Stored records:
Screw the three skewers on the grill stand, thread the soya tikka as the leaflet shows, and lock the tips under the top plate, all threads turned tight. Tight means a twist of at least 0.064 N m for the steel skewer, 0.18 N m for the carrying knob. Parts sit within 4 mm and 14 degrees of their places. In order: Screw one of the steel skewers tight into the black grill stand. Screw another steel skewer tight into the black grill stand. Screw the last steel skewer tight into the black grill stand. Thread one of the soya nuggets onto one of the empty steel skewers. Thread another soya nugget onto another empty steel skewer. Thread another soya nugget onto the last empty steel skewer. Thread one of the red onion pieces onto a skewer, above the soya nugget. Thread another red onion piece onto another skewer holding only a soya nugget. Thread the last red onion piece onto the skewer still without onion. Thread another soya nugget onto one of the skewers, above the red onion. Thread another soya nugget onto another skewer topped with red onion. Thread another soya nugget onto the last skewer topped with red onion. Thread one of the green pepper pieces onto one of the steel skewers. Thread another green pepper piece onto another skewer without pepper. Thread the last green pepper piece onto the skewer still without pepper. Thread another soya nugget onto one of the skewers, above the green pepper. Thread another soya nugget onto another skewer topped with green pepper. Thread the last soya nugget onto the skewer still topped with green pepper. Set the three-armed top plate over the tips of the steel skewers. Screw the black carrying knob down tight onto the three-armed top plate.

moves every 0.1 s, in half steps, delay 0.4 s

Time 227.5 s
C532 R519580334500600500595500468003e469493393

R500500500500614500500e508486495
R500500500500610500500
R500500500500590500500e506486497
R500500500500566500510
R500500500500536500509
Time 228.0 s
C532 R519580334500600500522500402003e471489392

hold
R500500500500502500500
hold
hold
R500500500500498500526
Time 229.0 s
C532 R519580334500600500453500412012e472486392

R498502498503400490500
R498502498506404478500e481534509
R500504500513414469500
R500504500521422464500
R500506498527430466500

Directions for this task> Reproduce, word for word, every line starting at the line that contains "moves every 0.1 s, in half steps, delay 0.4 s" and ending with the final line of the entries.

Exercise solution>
moves every 0.1 s, in half steps, delay 0.4 s

Time 227.5 s
C532 R519580334500600500595500468003e469493393

R500500500500614500500e508486495
R500500500500610500500
R500500500500590500500e506486497
R500500500500566500510
R500500500500536500509
Time 228.0 s
C532 R519580334500600500522500402003e471489392

hold
R500500500500502500500
hold
hold
R500500500500498500526
Time 229.0 s
C532 R519580334500600500453500412012e472486392

R498502498503400490500
R498502498506404478500e481534509
R500504500513414469500
R500504500521422464500
R500506498527430466500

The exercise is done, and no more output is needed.